Humans are evolutionary wired for both connection and grief: we naturally have the tools to recover from loss and trauma. If we had evolved to handle suffering, deep grief would not kill us.
Turning to God gives people a sense of being enveloped in loving arms that are eternal and ultimately strong. People need to know that they are not alone.
Keep breathing through the waves of anxiety: breathe in for a count of six, hold breath for a count of six, then exhale for a count of six.
Expect it to be awful. Make friend with our demons. Accept them.

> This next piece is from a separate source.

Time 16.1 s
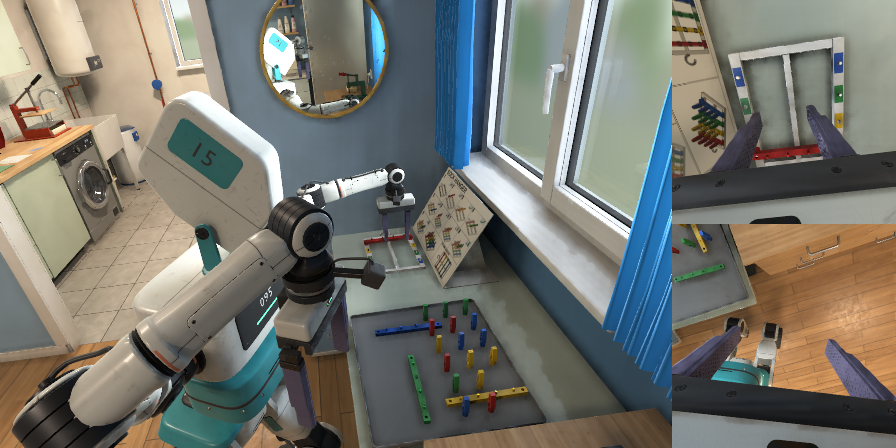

It will pass, but expect it to be not easy.
Respect our feelings. When we stopped fighting low moments, they passed more quickly.  Cry when you need to, give yourself opportunity to grief.

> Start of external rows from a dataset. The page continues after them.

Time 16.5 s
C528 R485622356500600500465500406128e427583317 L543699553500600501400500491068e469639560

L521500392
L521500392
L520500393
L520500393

Think about how much worse things could be. Gratitude can overtook some of the grief.
Dealing with grief was like building physical stamina: the more you exercise, the faster your heart rate recovers after it is elevated.  And sometimes during especially vigorous physical activity, you discover strength you didn’t know you had.
Some things can not be fixed, and can only be carried..
We all deal with loss, and we will have to face them. But we can kick against the bottom, break the surface and breathe again.
Supporting People Who Are Griefing
Ask them how they are doing, so they can feel understood and visible. Avoiding feelings is not the same as protecting feelings.
Two things we want to know when we are in pain are that (i) we are not crazy to feel the way we do and (ii) we have support. Ask a lot of questions and listen to the answer without judging. Don’t just quiet, silence can increase suffering. Don’t give false hope, just acknowledge their pain and be with them. Speak with empathy and honesty.
People who have faced adversity tend to express more compassion toward others who are suffering. 
All over the world, there is cultural pressure to conceal negative emotions. In China and Japan, the ideal emotional state is calm and composed, in the US, we like excitement (OMG!) and enthusiasm (LOL!). Admitting that you are having a rough time is almost inappropriate.
From the grieving side, understand that those who said nothing were trying not to bring on more pain and those who said wrong things were trying to comfort. Even though option A was gone for so many of us, we were not alone. Opening up about traumatic events can improve mental and physical health. If you want others to be more open to you, you need to be more open with them.
Platinum Rule of Friendship: treat others as they want to be treated.
Self Compassion
Give yourself a second chance and don’t defined yourself by your biggest mistake!